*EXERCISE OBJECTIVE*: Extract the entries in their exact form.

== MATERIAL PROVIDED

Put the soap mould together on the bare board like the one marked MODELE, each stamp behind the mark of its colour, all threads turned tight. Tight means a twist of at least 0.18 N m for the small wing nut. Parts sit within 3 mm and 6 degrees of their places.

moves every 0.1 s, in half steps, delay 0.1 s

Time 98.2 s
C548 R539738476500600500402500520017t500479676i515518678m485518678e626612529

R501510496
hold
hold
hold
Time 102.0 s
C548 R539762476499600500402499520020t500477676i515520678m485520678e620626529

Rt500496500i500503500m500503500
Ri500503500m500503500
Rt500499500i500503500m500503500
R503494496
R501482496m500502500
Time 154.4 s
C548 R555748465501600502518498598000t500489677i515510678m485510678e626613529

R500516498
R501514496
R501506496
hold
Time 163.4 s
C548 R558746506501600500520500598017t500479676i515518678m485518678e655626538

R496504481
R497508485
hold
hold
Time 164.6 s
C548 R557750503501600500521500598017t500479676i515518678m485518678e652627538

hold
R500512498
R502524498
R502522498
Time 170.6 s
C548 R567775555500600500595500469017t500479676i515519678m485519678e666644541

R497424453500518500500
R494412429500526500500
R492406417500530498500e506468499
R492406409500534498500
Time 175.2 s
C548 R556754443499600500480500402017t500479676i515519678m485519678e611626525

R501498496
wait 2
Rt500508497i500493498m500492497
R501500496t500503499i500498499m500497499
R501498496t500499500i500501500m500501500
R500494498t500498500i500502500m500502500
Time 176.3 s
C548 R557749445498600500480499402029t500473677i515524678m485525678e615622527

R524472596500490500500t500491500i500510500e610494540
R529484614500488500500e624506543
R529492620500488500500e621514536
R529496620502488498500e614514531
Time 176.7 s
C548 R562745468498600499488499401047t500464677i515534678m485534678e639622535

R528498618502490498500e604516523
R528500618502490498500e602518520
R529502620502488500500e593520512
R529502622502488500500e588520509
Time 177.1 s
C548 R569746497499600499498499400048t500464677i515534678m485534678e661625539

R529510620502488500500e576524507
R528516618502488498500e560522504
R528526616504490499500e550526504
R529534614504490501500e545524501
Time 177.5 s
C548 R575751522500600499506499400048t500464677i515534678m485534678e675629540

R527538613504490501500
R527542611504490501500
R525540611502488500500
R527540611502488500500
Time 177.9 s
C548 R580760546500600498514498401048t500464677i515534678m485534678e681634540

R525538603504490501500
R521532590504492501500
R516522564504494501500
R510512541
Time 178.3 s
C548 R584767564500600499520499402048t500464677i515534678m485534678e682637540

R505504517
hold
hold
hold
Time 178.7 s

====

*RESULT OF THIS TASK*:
Put the soap mould together on the bare board like the one marked MODELE, each stamp behind the mark of its colour, all threads turned tight. Tight means a twist of at least 0.18 N m for the small wing nut. Parts sit within 3 mm and 6 degrees of their places.

moves every 0.1 s, in half steps, delay 0.1 s

Time 98.2 s
C548 R539738476500600500402500520017t500479676i515518678m485518678e626612529

R501510496
hold
hold
hold
Time 102.0 s
C548 R539762476499600500402499520020t500477676i515520678m485520678e620626529

Rt500496500i500503500m500503500
Ri500503500m500503500
Rt500499500i500503500m500503500
R503494496
R501482496m500502500
Time 154.4 s
C548 R555748465501600502518498598000t500489677i515510678m485510678e626613529

R500516498
R501514496
R501506496
hold
Time 163.4 s
C548 R558746506501600500520500598017t500479676i515518678m485518678e655626538

R496504481
R497508485
hold
hold
Time 164.6 s
C548 R557750503501600500521500598017t500479676i515518678m485518678e652627538

hold
R500512498
R502524498
R502522498
Time 170.6 s
C548 R567775555500600500595500469017t500479676i515519678m485519678e666644541

R497424453500518500500
R494412429500526500500
R492406417500530498500e506468499
R492406409500534498500
Time 175.2 s
C548 R556754443499600500480500402017t500479676i515519678m485519678e611626525

R501498496
wait 2
Rt500508497i500493498m500492497
R501500496t500503499i500498499m500497499
R501498496t500499500i500501500m500501500
R500494498t500498500i500502500m500502500
Time 176.3 s
C548 R557749445498600500480499402029t500473677i515524678m485525678e615622527

R524472596500490500500t500491500i500510500e610494540
R529484614500488500500e624506543
R529492620500488500500e621514536
R529496620502488498500e614514531
Time 176.7 s
C548 R562745468498600499488499401047t500464677i515534678m485534678e639622535

R528498618502490498500e604516523
R528500618502490498500e602518520
R529502620502488500500e593520512
R529502622502488500500e588520509
Time 177.1 s
C548 R569746497499600499498499400048t500464677i515534678m485534678e661625539

R529510620502488500500e576524507
R528516618502488498500e560522504
R528526616504490499500e550526504
R529534614504490501500e545524501
Time 177.5 s
C548 R575751522500600499506499400048t500464677i515534678m485534678e675629540

R527538613504490501500
R527542611504490501500
R525540611502488500500
R527540611502488500500
Time 177.9 s
C548 R580760546500600498514498401048t500464677i515534678m485534678e681634540

R525538603504490501500
R521532590504492501500
R516522564504494501500
R510512541
Time 178.3 s
C548 R584767564500600499520499402048t500464677i515534678m485534678e682637540

R505504517
hold
hold
hold
Time 178.7 s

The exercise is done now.